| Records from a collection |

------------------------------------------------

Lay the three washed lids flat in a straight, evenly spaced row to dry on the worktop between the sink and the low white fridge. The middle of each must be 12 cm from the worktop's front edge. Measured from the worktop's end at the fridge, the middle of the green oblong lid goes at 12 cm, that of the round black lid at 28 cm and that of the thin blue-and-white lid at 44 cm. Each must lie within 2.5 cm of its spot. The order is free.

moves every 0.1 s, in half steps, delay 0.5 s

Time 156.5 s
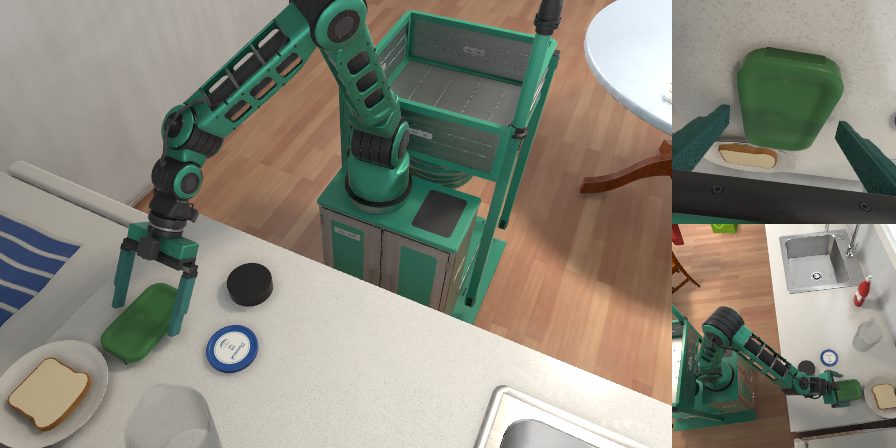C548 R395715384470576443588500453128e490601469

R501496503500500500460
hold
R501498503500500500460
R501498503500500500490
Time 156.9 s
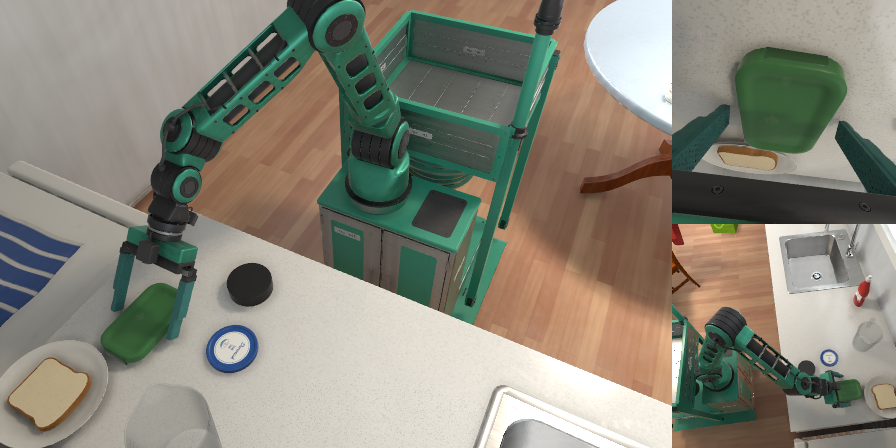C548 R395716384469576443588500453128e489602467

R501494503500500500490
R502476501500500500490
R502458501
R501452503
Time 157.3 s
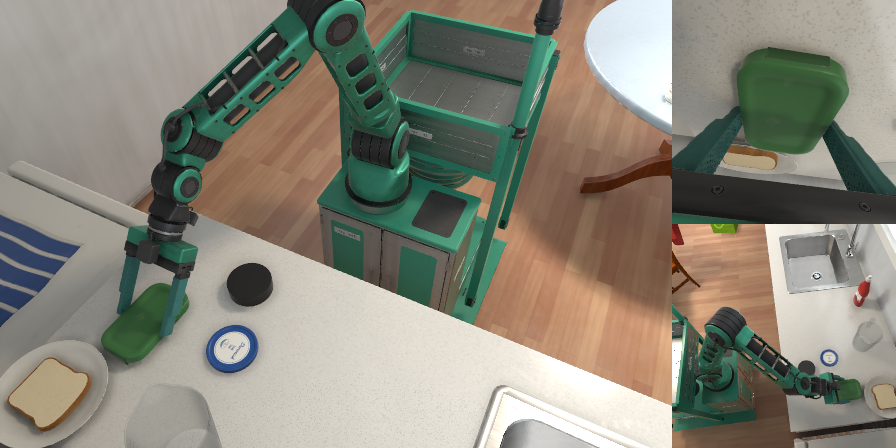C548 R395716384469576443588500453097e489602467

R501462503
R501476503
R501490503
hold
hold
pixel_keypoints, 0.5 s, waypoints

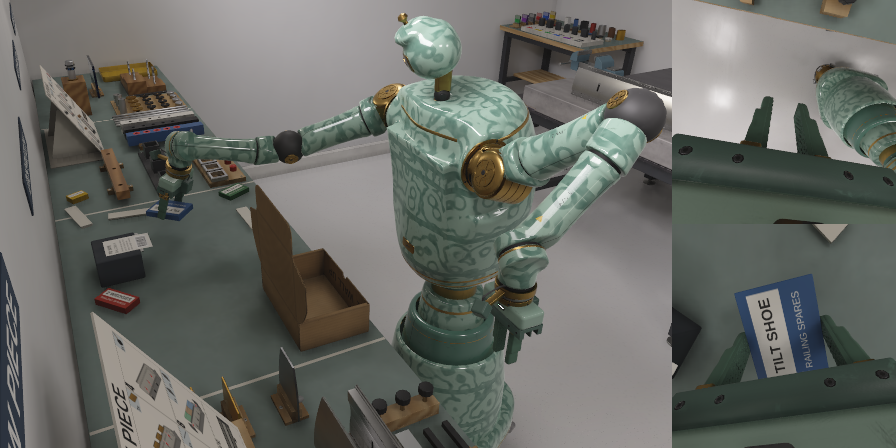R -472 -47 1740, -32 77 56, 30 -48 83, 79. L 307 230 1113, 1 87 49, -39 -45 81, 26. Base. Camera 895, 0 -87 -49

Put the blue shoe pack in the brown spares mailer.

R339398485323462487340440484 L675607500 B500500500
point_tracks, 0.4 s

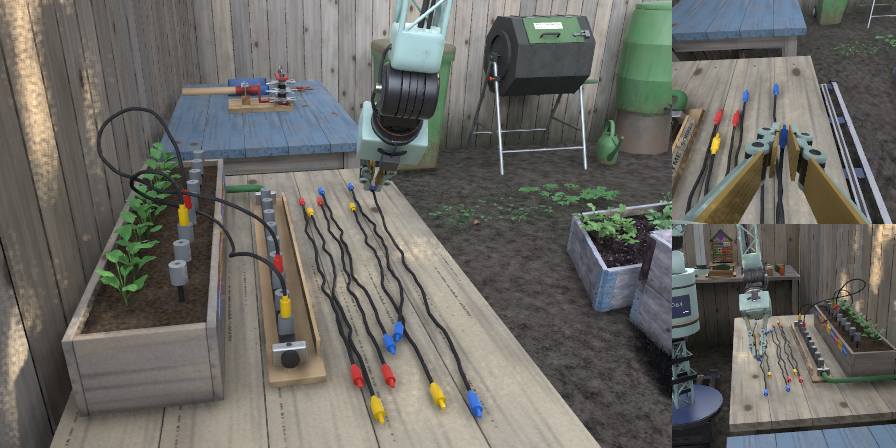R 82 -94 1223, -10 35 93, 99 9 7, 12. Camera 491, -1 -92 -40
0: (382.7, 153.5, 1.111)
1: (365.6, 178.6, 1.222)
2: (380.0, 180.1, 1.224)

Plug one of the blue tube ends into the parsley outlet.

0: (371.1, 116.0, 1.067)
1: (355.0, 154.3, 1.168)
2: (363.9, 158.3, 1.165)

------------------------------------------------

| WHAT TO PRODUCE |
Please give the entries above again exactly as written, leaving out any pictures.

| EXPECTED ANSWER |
Lay the three washed lids flat in a straight, evenly spaced row to dry on the worktop between the sink and the low white fridge. The middle of each must be 12 cm from the worktop's front edge. Measured from the worktop's end at the fridge, the middle of the green oblong lid goes at 12 cm, that of the round black lid at 28 cm and that of the thin blue-and-white lid at 44 cm. Each must lie within 2.5 cm of its spot. The order is free.

moves every 0.1 s, in half steps, delay 0.5 s

Time 156.5 s
C548 R395715384470576443588500453128e490601469

R501496503500500500460
hold
R501498503500500500460
R501498503500500500490
Time 156.9 s
C548 R395716384469576443588500453128e489602467

R501494503500500500490
R502476501500500500490
R502458501
R501452503
Time 157.3 s
C548 R395716384469576443588500453097e489602467

R501462503
R501476503
R501490503
hold
hold
pixel_keypoints, 0.5 s, waypoints

R -472 -47 1740, -32 77 56, 30 -48 83, 79. L 307 230 1113, 1 87 49, -39 -45 81, 26. Base. Camera 895, 0 -87 -49

Put the blue shoe pack in the brown spares mailer.

R339398485323462487340440484 L675607500 B500500500
point_tracks, 0.4 s

R 82 -94 1223, -10 35 93, 99 9 7, 12. Camera 491, -1 -92 -40
0: (382.7, 153.5, 1.111)
1: (365.6, 178.6, 1.222)
2: (380.0, 180.1, 1.224)

Plug one of the blue tube ends into the parsley outlet.

0: (371.1, 116.0, 1.067)
1: (355.0, 154.3, 1.168)
2: (363.9, 158.3, 1.165)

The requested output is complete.